Etat des lieux en France après 10 ans de dépistage auditif

Dr DURAND Catherine

Pédiatre, Coordination du Réseau périnatal des 2 Savoie (RP2S), Chambéry, Référente dépistage surdité auprès de l'URPHE (opérateur pour la Région Auvergne Rhône-Alpes), Vice-présidente de la FFADAN

État des lieux en France après 10 ans de dépistage auditif

En France, le dépistage néonatal biologique a fêté ses 50 ans en 2022, et le dépistage néonatal de la surdité a aujourd’hui 10 ans (cahier des charges national publié en novembre 2014).

Toutefois, les derniers indicateurs dont nous disposons sur le plan national, fournis par Santé publique France (SpF) portent sur les années 2015 et 2016 (1) , et l’absence de registre des enfants diagnostiqués sourds ne permet pas d’apprécier l’impact du dépistage pour ces enfants à l’échelle du territoire.

L’objectif de la présentation est de décrire la diversité et la complexité des organisations régionales actuelles et d’introduire les préconisations de la Fédération française des acteurs du dépistage auditif néonatal (FFADAN), en s’appuyant sur les données de l’enquête FFADAN 2022 (2) , de l’Enquête nationale périnatale (ENP) 2021 (3) , et le partage d’indicateurs régionaux.

En 2022, l’organisation du dépistage était confiée au Centre Régional de Dépistage Néonatal seul pour 29% des naissances, au réseau de périnatalité seul pour 7%, et l’organisation était mixte pour 61% des naissances.

Les buvards Guthrie étaient utilisés comme supports de traçabilité pour 87% des naissances, et 78% des données étaient traités via la plate-forme Vozanoo®.

Le dépistage concernait à la fois les atteintes bilatérales et unilatérales pour 52% des naissances. Pour les ¾ des enfants suspects de surdité en sortie de maternité, les tests étaient non concluants de façon unilatérale.

Selon l’ENP, la séquence T1/T2 utilisait majoritairement OEA/OEA (44% des maternités), puis à égalité OEA/PEAA ou PEAA/PEAA (28% des maternités). 

La pratique d’un test automatisé ambulatoire différé (étape T3), organisée en France pour 83% des naissances, « normalise » selon les régions, entre 82 et 92% des tests non concluants en sortie de maternité.
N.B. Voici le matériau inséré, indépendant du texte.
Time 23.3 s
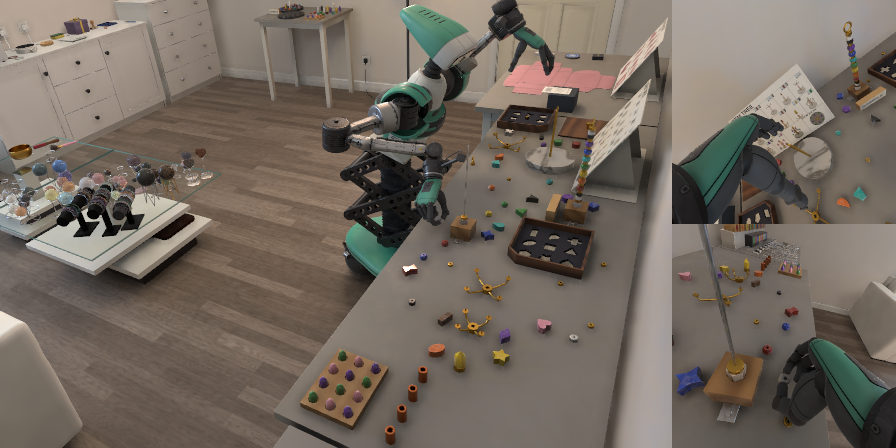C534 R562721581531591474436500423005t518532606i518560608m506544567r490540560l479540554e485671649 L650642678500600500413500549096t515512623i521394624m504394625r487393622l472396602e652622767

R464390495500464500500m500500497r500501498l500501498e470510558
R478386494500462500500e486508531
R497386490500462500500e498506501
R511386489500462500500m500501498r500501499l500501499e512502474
Ce test différé permet à la fois de diminuer le recours à l’étape diagnostique et de rattraper les dépistages non ou incomplètement effectuée. (4, 5, 6)

L’organisation du parcours diagnostique pour les enfants repérés par le dépistage n’est pas homogène sur le territoire. La surdité néonatale bilatérale concerne un peu plus d’un nouveau-né sur mille, et près de 2 ‰ avec la surdité unilatérale.
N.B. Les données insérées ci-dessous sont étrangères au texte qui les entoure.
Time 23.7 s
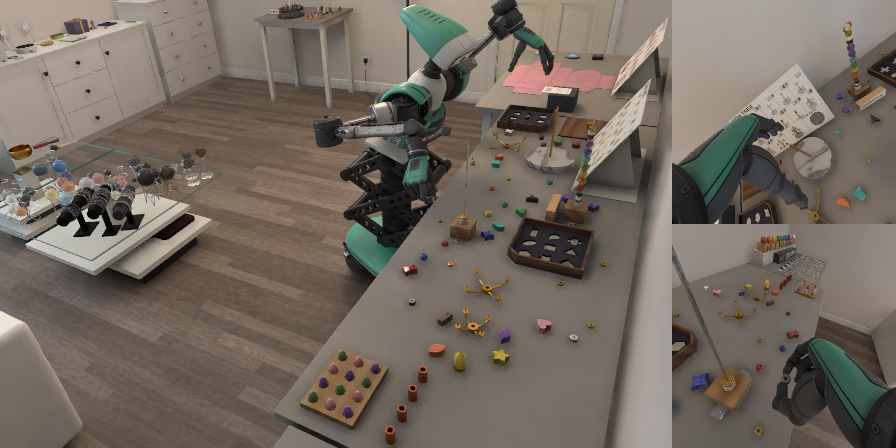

La présentation abordera la question des publics spécifiques, comme les enfants hospitalisés en néonatalogie, ou les naissances en contexte non conventionnel (non prises en compte par le législateur) (7) , et le sujet du consentement parental au dépistage.

Des données régionales récentes (Occitanie, Haute-Normandie, Auvergne Rhône-Alpes) montreront la bonne acceptation sociétale du dépistage (taux de refus ≤ 1‰, et exhaustivité >99,5%), mais aussi la nécessité d’améliorer les parcours et l’efficience, notamment pour la phase diagnostique post dépistage.

Les disparités et l’inégalité territoriale d’offre de soins pour les nouveau-nés en France et la diversité des solutions régionales soutiennent aujourd’hui un partage d’expérience pour progresser dans ce dépistage. Aussi, les acteurs du dépistage fédérés en association (8) ont émis des propositions de recommandations portant sur l’extension du dépistage aux surdités unilatérales, les outils du dépistage (PEAA versus OEA), la généralisation de l’étape T3, la prise en compte des naissances non suivies d’un séjour en établissement… (9)

Enfin, l’évaluation de ce programme de santé ne sera pas complète sans une évaluation du point de vue des usagers, parents d’enfants « bas risque » en maternité et parents d’enfants diagnostiqués sourds, évaluation qui reste aujourd’hui à mener.